What idiot, or set of morons ,took all this then to another unbelievable level to enact a quasi-state funeral & laying in state for one Richard III Middle Ages King of England from nigh-on five hundred & thirty years ago? He was killed in battle at Bosworth Field Leicestershire in 1485 and his decayed skeletal remains were found by searching archaeologists just over a couple of years ago beneath a meagre car park in Leicester (covering a site of an old destroyed monument).
Digging up old things is of dubious interest and value (except of gold coins of course), but full credit to the bloke who tracked down where our Richard’s bones had been dumped. This King was a bit of a tyrant with a villainous reputation it seems, but as a trained knight was a vintage courageous fighter and certainly battle hardened, and that in all probability caused his demise – he didn’t know when to run away, did he?. Richard is denegrated as a ruthless power-grabber, and moreover stands accused of doing away with two young brothers aged 12 & 9 (the Princes in the Tower), though as the only evidence is circumstantial, this is seen by many historians as nothing more than rumour and propaganda.
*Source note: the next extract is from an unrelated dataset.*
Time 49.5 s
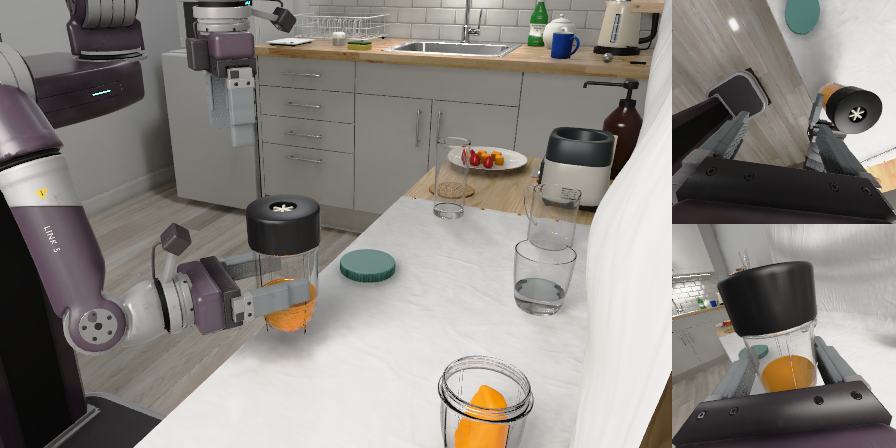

Those against him called him ‘The Hog’, and said he was someone who was deservedly buried in a ditch like a dog – a nice epitaph eh?
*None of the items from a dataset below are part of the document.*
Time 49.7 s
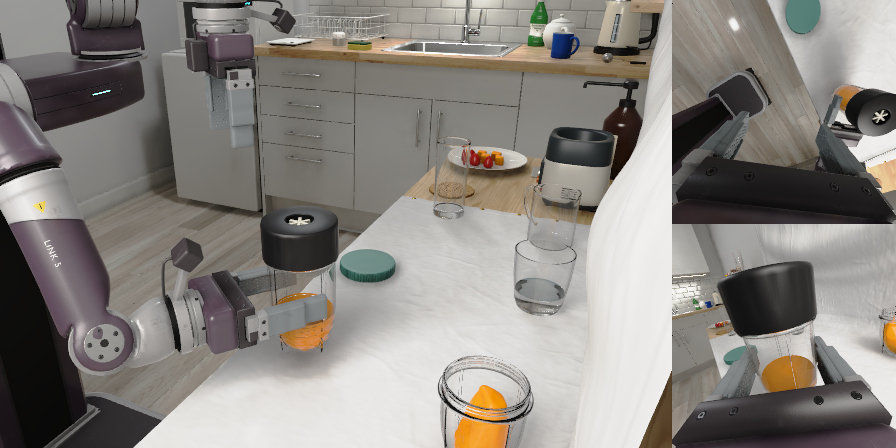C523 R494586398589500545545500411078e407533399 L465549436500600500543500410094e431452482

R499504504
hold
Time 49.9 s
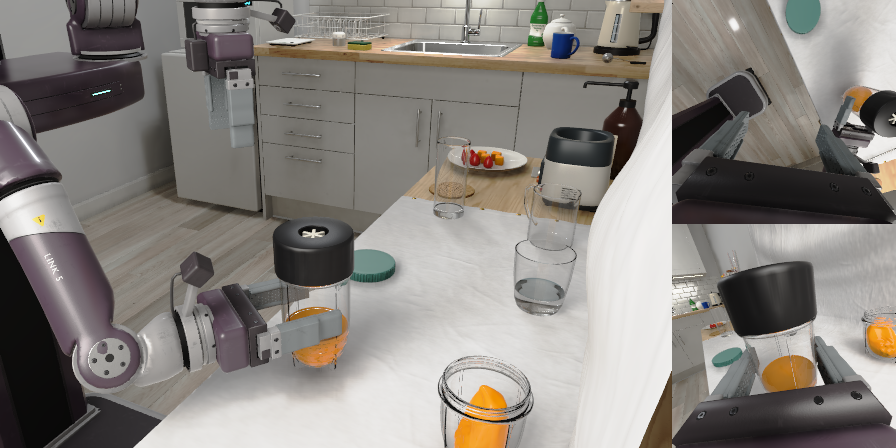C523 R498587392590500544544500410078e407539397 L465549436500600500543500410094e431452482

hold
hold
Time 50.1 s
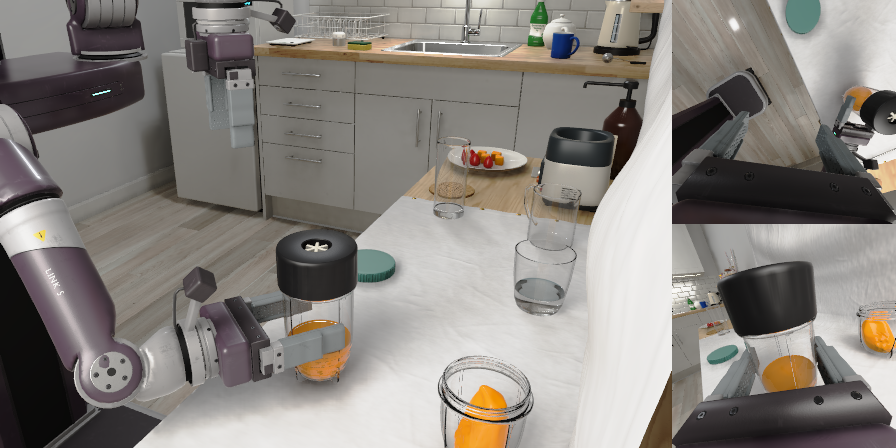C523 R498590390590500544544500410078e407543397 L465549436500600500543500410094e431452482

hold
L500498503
Unbelievably, when Richard’s few bones were recovered, it started an argument about what to do with them; some actually campaigned that they should be taken and reburied in York, his birthplace, while others said they should stay in Leicester (where monies had been spent on the investigational research). Why would anyone give a damn about a few grotty bones, you might wonder? Certainly those individuals that had spent years trying to find them, fully expected them to be quietly and privately reburied. Instead of that, we have been subjected to a pseudo-state funeral no less, with gratuouse gravity to boot.
It is unclear what set of imbeciles decided to spend millions of pounds of public money on a bizarre funeral escapade. It is no excuse to say that Leicester are hoping to bring-in other millions from Richard III related tourism – if that comes (and good luck to them), it doesn’t excuse the funeral folly & cost, does it?
We had to watch ridiculous images of coffin carrying when a strong military bearer party ridiculously struggled apparently to slowly carry some yards a coffin containing a few ancient bones (or did they fill it with sandbags to stop it blowing away in the wind?). Last Sunday, we were expected to react with deep emotion as the tearful watchers saw a horse drawn coffin carriage (without a real body) paraded through the streets to get to Leicester St Martin’s Cathedral, where thousands of saddos then lined up to pay their respects to a pile of decrepit bones – for goodness sake what were they thinking about, eh?
Yesterday we were faced with a solemn religious re-burial service ceremony, where the Bishop of Leicester, even said Richard’s mortal remains were being given the dignity originally denied them in death – how on earth does he know anything whatsoever about that, eh? We unbelievably even had the top man, the Archbishop of Canterbury in charge – does he really think that by his performance, he is going to get Christianity to steal a march over Islam? The Queens’s representative and other royals were there as well, looking suitably sorryfull in their black clad outfits – perhaps they were auditioning for Downton Abbey TV series (didn’t they know it has finished?). Oh yes let us not forget a specially commissioned ‘poet laureate’ poem, delivered for the occasion, nor indeed the special arrangement by the master of the Queen’s music. Oh yes they had even installed a big screen to watch the stupidity.
[The Richard III funeral Leicester March 2015 – a vain attempt to make a silk purse out of a sow’s ear, don’t you think?].